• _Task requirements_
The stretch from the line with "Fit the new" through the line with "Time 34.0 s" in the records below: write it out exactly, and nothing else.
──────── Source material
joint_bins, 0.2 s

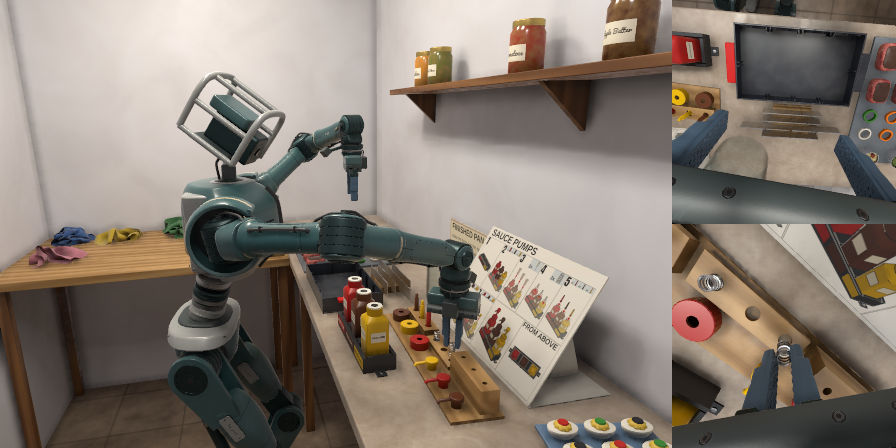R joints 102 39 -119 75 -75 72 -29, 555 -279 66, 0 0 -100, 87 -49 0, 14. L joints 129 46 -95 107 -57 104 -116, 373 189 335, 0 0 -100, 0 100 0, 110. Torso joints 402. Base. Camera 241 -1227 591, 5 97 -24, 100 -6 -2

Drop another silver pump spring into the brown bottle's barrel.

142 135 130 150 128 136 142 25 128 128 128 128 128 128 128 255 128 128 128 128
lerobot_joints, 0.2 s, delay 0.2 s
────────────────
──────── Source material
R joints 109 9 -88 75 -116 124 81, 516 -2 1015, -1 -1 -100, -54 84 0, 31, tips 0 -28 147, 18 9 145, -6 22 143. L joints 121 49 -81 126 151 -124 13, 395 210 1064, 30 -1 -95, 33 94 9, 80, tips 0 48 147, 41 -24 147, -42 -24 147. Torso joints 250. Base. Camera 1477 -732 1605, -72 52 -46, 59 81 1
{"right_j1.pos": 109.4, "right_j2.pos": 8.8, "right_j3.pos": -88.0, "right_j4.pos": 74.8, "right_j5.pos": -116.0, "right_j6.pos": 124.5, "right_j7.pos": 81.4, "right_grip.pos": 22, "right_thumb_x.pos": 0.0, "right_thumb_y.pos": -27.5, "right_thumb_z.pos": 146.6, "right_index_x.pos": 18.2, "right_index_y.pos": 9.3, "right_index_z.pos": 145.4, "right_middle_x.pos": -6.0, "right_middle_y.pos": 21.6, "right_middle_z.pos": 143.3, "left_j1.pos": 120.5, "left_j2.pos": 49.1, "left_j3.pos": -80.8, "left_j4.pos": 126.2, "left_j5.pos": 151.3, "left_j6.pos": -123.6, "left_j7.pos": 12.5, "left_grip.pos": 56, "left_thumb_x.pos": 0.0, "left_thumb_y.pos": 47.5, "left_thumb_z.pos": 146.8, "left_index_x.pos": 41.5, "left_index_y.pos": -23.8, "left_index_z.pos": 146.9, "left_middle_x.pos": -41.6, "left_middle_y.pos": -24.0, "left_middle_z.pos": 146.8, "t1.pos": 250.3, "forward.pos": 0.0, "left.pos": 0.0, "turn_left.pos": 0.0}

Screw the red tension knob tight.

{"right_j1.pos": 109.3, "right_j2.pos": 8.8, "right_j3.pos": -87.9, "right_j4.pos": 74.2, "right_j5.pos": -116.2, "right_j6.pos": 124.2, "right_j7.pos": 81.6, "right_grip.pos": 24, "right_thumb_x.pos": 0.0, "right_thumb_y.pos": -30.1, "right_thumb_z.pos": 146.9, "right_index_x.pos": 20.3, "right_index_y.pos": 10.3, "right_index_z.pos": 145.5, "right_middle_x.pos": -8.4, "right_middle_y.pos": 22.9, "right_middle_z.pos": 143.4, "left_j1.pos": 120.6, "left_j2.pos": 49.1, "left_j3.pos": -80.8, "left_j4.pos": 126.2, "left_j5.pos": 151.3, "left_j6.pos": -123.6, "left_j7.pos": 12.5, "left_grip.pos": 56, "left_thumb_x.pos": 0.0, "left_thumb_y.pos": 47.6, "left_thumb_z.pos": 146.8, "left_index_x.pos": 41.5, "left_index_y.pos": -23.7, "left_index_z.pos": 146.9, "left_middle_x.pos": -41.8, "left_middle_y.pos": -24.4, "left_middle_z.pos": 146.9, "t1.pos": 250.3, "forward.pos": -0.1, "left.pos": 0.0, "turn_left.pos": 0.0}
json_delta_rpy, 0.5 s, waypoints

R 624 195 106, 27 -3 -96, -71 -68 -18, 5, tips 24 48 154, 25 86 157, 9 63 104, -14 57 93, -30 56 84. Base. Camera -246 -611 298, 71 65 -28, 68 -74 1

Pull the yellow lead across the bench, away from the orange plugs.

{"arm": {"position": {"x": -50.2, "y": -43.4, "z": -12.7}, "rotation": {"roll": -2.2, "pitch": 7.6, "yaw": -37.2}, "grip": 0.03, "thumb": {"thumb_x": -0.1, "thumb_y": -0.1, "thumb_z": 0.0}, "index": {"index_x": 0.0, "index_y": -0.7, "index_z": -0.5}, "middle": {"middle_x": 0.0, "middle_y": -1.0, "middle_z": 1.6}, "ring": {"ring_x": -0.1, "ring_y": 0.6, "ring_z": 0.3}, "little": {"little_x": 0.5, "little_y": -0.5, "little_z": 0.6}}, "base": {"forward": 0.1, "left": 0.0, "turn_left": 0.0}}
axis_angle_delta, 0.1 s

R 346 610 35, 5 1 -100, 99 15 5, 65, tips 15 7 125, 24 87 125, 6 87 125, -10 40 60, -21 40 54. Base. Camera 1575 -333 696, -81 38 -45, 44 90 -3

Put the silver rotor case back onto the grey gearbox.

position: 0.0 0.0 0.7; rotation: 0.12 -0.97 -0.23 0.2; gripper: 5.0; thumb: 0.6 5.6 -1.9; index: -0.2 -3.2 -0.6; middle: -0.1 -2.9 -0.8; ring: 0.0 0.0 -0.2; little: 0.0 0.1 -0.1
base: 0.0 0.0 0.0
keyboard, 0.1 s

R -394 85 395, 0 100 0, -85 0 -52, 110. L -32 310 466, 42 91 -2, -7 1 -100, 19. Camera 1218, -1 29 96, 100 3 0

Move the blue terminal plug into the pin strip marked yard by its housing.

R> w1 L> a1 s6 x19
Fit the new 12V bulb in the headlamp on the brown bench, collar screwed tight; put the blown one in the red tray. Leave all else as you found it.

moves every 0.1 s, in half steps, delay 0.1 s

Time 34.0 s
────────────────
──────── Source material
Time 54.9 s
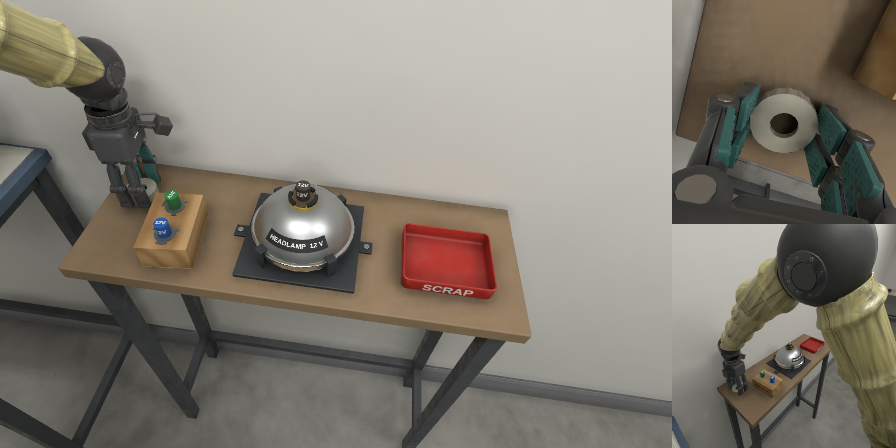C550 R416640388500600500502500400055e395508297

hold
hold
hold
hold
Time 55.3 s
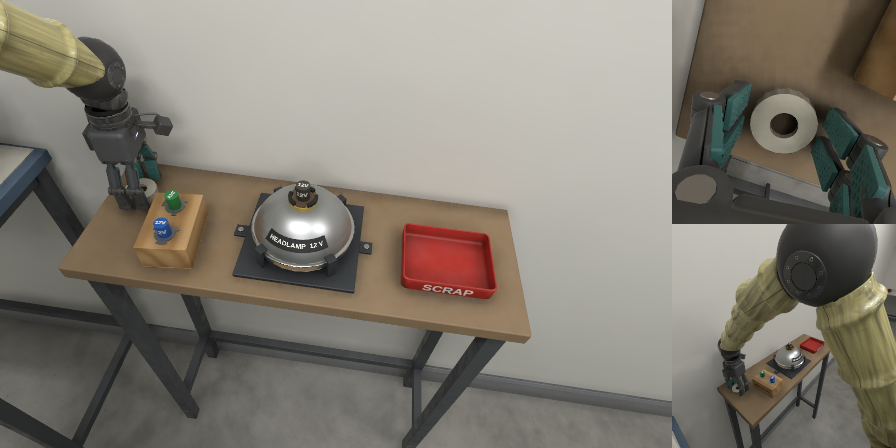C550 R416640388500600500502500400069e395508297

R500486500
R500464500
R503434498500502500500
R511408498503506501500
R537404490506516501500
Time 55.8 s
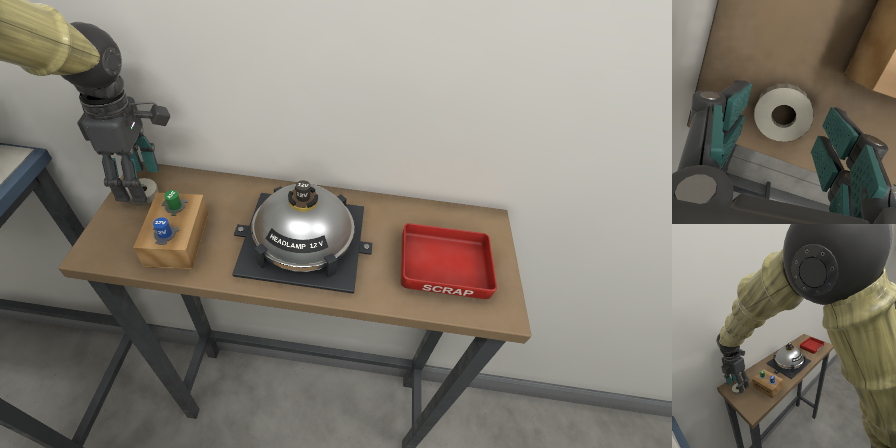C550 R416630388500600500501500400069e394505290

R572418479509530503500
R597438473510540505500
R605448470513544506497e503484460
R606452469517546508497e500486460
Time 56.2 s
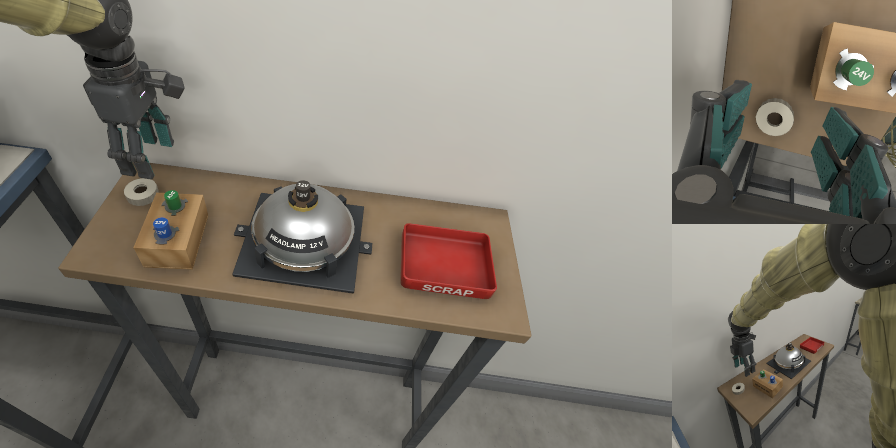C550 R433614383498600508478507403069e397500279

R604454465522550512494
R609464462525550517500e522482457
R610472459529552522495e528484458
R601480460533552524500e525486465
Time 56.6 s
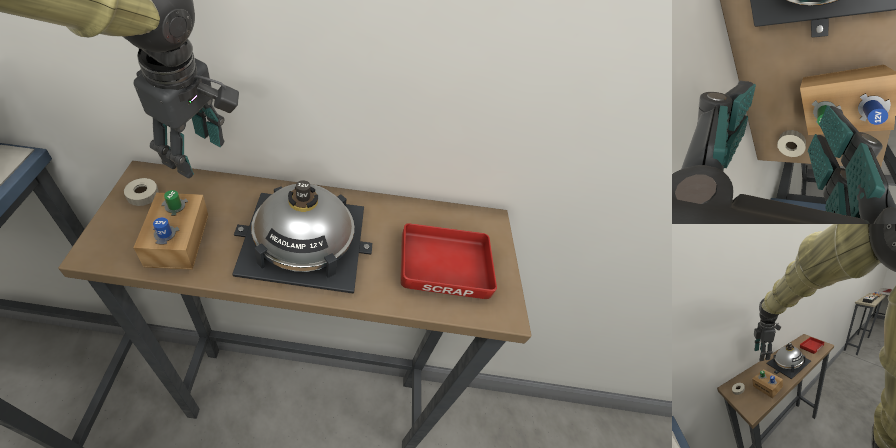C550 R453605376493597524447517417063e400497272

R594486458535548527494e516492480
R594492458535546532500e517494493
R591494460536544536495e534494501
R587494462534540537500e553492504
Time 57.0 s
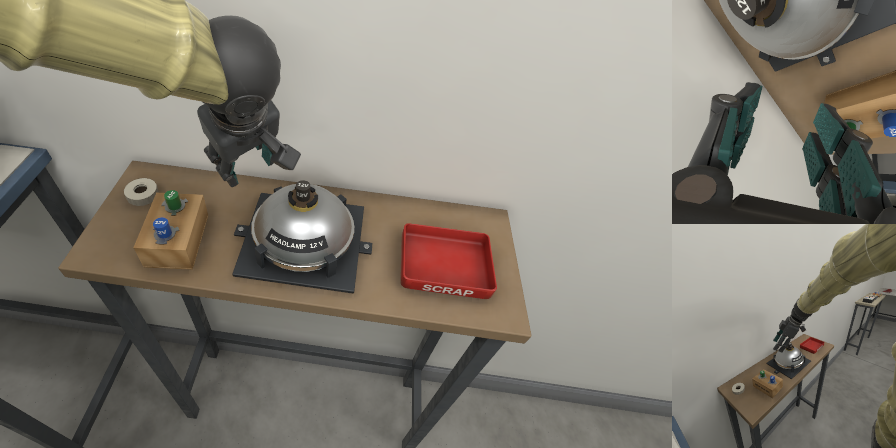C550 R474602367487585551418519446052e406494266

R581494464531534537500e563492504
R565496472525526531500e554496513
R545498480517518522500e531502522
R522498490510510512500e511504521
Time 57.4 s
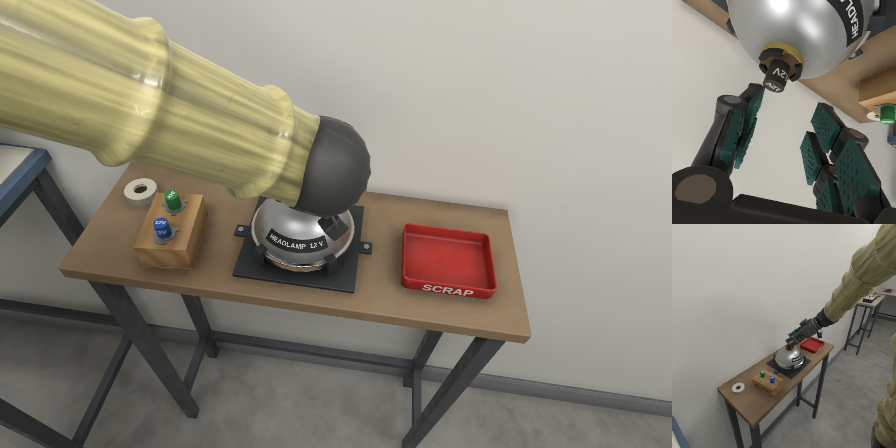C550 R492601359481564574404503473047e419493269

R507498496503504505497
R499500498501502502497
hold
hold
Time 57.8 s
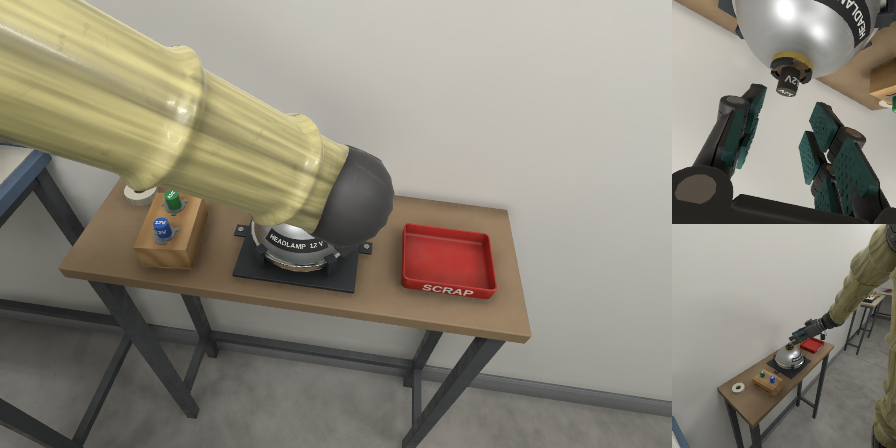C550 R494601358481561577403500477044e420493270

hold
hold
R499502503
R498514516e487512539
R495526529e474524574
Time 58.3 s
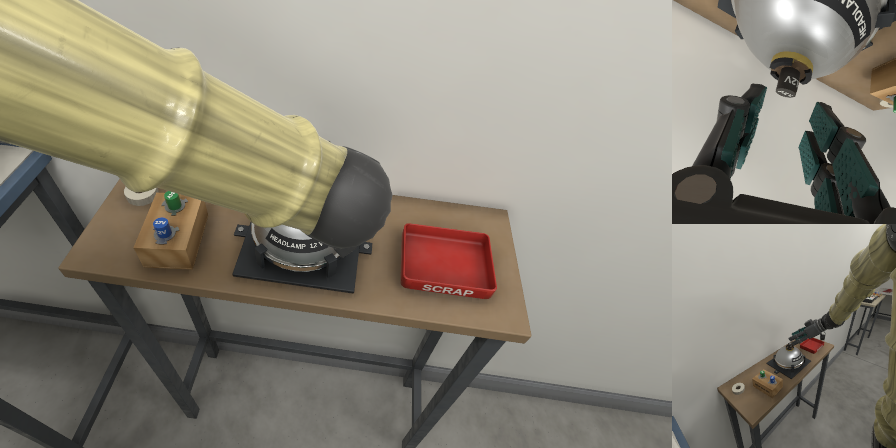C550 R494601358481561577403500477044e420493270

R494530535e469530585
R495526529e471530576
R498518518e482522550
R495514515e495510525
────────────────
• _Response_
Fit the new 12V bulb in the headlamp on the brown bench, collar screwed tight; put the blown one in the red tray. Leave all else as you found it.

moves every 0.1 s, in half steps, delay 0.1 s

Time 34.0 s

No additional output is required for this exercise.